Comparisons are done with:

    int utf8_strncmp(const struct unicode_map *um,
		     const struct qstr *s1, const struct qstr *s2);
    int utf8_strncasecmp(const struct unicode_map *um,
		     const struct qstr *s1, const struct qstr *s2);

Both functions will compare the normalized versions of s1 and s2; utf8_strncasecmp() will do a case-independent comparison. The return value is zero if the strings are the same, one if they differ, and -EINVAL for errors. These functions only test for equality; there is no "greater than" or "less than" testing.

Moving down

Normalization and case folding require the kernel to gain detailed knowledge of the entire Unicode code point space. There are a lot of rules, and there are multiple ways of representing many code points. The good news is that these rules are packaged, in machine-readable form, with the Unicode standard itself. The bad news is that they take up several megabytes of space.

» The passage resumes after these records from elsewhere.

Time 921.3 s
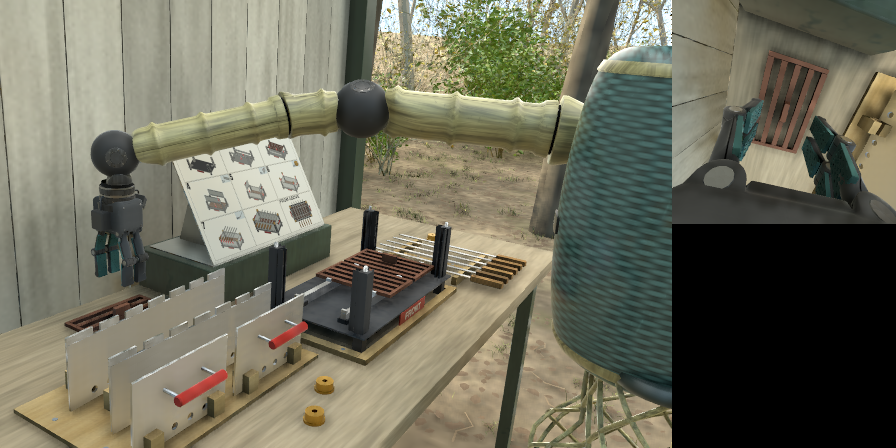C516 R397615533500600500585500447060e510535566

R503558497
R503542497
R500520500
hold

The UTF-8 patches incorporate these rules by processing the provided files into a data structure in a C header file. A fair amount of space is then regained by removing the information for decomposing Hangul (Korean) code points into their base components, since this is a task that can be done algorithmically as well. There is still a lot of data that has to go into kernel space, though, and it's naturally different for each version of Unicode.

The first step for code wanting to use the lower-level API is to get a pointer to this database for the Unicode version in use. That is done with one of:

    struct utf8data *utf8nfdi(unsigned int maxage);
    struct utf8data *utf8nfdicf(unsigned int maxage);

Here, maxage is the version number of interest, encoded in an integer form from the major, minor, and revision numbers using the UNICODE_AGE() macro. If only normalization is needed, utf8nfdi() should be called; use utf8nfdicf() if case folding is also required. The return value will be an opaque pointer, or NULL if the given version cannot be supported.

Next, a cursor should be set up to track progress working through the string of interest:

    int utf8cursor(struct utf8cursor *cursor, const struct utf8data *data,
	           const char *s);
    int utf8ncursor(struct utf8cursor *cursor, const struct utf8data *data,
		    const char *s, size_t len);

The cursor structure must be provided by the caller, but is otherwise opaque; data is the database pointer obtained above. If the length of the string (in bytes) is known, utf8ncursor() should be used; utf8cursor() can be used when the length is not known but the string is null-terminated. These functions return zero on success, nonzero otherwise.

Working through the string is then accomplished by repeated calls to:

    int utf8byte(struct utf8cursor *u8c);

This function will return the next byte in the normalized (and possibly case-folded) string, or zero at the end. UTF-8-encoded code points can take more than one byte, of course, so individual bytes do not, on their own, represent code points. Due to decomposition, the return string may be longer than the one passed in.

As an example of how these pieces fit together, here is the full implementation of utf8_strncasecmp():

    int utf8_strncasecmp(const struct unicode_map *um,
		         const struct qstr *s1, const struct qstr *s2)
    {
	const struct utf8data *data = utf8nfdicf(um->version);
	struct utf8cursor cur1, cur2;
	int c1, c2;

	if (utf8ncursor(&cur1, data, s1->name, s1->len) < 0)
	    return -EINVAL;

	if (utf8ncursor(&cur2, data, s2->name, s2->len) < 0)
	    return -EINVAL;

	do {
	    c1 = utf8byte(&cur1);
	    c2 = utf8byte(&cur2);

	    if (c1 < 0 || c2 < 0)
		return -EINVAL;
	    if (c1 != c2)
		return 1;
	} while (c1);

	return 0;
    }

There are other functions in the low-level API for testing validity, getting the length of strings, and so on, but the above captures the core of it. Those interested in the details can find them in this patch.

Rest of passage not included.